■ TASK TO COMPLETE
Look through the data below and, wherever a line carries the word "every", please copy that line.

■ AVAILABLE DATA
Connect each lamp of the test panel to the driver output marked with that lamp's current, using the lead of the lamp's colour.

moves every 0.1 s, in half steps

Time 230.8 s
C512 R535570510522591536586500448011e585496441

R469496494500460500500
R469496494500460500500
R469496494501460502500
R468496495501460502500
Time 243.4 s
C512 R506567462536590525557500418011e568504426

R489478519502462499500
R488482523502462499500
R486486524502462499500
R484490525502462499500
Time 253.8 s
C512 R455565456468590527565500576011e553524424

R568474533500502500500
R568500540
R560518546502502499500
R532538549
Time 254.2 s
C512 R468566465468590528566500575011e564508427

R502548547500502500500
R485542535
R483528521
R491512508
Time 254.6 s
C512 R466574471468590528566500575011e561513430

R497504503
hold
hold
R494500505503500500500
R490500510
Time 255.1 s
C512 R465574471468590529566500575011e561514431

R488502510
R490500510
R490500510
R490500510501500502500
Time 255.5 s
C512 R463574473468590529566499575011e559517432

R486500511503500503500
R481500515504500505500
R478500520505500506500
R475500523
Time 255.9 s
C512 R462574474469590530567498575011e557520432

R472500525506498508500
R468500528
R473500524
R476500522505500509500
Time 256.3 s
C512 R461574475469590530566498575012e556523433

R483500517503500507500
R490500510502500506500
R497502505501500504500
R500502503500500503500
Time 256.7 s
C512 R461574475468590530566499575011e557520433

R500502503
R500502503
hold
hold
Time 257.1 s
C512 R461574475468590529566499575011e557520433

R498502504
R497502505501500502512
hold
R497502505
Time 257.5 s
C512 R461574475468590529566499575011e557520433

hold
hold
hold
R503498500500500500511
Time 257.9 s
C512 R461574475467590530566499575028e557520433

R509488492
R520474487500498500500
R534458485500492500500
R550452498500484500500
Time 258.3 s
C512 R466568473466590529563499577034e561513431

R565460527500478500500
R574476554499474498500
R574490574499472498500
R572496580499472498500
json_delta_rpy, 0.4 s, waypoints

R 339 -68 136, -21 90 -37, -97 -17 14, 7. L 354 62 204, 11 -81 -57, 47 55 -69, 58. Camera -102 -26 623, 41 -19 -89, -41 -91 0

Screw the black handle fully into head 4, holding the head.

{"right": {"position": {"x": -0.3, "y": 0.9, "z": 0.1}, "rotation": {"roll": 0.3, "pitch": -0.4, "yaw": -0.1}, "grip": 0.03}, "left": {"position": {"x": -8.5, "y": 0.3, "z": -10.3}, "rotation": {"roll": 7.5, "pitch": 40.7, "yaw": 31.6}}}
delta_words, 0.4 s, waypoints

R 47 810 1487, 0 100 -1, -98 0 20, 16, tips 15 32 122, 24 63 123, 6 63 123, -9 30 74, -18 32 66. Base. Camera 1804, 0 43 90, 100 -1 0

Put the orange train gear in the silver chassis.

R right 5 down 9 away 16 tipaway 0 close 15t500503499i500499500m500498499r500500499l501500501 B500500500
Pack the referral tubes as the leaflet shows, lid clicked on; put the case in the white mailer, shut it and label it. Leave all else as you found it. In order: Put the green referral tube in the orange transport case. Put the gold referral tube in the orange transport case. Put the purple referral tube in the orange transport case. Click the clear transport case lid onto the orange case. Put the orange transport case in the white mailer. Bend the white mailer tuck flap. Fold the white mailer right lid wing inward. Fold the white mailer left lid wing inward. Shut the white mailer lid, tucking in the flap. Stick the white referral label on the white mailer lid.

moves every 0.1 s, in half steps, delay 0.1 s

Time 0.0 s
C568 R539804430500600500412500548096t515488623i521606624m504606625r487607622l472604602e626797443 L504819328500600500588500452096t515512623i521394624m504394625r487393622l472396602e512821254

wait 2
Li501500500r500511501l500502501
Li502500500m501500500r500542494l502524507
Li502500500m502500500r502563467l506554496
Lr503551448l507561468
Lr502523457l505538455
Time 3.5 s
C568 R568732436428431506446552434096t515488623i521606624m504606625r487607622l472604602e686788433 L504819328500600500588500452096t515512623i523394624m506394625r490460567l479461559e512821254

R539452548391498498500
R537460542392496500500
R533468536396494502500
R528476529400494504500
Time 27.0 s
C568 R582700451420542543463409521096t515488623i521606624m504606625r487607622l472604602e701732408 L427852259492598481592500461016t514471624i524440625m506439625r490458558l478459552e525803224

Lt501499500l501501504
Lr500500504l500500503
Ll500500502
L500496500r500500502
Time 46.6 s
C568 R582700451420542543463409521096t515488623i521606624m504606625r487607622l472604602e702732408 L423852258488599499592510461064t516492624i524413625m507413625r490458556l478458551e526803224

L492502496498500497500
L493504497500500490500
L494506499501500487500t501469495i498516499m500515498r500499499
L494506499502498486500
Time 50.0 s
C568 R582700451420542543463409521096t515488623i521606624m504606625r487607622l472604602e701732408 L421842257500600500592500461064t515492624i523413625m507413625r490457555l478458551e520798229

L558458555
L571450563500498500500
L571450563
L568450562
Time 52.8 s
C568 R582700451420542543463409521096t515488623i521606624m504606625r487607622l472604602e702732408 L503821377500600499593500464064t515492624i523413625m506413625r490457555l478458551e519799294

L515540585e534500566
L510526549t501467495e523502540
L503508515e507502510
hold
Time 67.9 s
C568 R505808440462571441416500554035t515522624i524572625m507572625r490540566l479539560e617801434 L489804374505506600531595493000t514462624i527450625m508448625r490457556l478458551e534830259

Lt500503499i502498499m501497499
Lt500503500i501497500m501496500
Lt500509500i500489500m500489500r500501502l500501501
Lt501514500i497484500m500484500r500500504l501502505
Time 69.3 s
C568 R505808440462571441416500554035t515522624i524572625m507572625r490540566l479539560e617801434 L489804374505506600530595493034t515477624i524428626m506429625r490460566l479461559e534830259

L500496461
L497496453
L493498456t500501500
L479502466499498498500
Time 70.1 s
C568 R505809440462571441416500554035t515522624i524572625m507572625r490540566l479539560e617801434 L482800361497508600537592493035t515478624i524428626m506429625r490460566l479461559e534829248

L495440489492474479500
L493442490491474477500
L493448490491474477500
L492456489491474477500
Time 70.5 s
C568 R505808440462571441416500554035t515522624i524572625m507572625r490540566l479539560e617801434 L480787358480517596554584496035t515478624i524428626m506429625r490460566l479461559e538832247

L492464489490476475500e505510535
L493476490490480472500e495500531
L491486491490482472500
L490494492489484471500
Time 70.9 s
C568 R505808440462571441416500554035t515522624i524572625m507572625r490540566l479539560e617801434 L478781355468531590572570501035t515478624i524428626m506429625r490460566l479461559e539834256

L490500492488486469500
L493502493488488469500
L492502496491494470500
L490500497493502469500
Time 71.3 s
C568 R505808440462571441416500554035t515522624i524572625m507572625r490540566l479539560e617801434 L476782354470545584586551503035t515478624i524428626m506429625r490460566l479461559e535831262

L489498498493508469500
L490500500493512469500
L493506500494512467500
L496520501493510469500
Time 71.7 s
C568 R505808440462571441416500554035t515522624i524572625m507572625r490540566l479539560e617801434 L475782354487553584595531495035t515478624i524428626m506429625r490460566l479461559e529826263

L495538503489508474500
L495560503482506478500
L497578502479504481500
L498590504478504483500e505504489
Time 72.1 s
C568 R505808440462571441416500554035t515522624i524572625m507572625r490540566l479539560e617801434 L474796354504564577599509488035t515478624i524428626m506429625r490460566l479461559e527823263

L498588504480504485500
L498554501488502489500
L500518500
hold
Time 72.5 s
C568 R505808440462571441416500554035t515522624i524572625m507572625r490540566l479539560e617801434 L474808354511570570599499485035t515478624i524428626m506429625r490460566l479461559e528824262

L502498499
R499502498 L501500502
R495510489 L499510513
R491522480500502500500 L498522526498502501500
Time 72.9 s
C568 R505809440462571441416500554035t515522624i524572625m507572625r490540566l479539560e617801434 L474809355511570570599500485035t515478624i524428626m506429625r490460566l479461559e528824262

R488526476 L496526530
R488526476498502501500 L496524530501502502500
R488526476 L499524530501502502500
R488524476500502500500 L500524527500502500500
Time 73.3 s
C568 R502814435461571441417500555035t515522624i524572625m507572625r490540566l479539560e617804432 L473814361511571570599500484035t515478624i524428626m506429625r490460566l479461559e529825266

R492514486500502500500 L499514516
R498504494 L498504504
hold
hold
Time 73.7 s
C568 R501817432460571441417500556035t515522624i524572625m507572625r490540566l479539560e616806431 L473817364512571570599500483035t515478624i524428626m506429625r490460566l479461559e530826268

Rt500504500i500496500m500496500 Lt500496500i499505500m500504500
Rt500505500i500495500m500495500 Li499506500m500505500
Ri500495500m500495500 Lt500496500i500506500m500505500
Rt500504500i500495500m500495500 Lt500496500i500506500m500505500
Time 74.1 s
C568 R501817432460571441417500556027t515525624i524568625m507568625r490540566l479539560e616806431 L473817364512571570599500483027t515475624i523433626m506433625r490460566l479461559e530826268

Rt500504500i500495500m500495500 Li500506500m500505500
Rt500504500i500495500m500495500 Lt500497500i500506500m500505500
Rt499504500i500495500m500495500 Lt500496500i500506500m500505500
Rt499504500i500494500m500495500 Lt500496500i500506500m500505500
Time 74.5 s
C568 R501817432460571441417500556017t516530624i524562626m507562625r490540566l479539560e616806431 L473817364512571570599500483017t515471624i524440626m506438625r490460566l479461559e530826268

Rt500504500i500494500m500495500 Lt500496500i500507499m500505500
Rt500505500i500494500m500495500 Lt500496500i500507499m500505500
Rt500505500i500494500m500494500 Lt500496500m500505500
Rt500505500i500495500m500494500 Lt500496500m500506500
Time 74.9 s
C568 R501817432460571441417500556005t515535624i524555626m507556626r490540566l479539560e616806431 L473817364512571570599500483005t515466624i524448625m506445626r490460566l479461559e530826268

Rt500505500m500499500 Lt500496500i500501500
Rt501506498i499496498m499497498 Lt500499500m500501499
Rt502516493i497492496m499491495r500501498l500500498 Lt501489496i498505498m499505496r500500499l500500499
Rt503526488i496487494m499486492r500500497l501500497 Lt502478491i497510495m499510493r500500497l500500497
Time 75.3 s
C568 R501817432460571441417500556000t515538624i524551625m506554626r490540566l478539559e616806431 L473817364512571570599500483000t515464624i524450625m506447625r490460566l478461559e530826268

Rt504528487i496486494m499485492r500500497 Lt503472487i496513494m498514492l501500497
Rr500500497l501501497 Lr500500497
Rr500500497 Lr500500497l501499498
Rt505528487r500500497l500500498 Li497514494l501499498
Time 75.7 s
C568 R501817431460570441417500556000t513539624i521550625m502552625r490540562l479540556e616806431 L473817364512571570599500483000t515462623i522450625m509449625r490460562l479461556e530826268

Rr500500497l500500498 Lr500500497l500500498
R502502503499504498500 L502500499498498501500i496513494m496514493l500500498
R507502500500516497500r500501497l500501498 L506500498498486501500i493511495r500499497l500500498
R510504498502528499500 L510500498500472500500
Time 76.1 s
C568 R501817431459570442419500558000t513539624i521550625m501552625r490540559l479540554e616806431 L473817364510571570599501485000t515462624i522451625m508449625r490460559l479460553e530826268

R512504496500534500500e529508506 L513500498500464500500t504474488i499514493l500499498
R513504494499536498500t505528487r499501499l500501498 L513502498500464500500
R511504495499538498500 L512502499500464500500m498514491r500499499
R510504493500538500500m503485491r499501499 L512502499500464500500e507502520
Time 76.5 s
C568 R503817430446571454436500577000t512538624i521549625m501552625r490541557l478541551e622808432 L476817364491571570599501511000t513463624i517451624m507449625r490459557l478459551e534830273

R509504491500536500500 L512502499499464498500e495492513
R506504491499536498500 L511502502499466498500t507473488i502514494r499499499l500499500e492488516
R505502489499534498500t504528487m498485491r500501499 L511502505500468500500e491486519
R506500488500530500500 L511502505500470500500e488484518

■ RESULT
moves every 0.1 s, in half steps
moves every 0.1 s, in half steps, delay 0.1 s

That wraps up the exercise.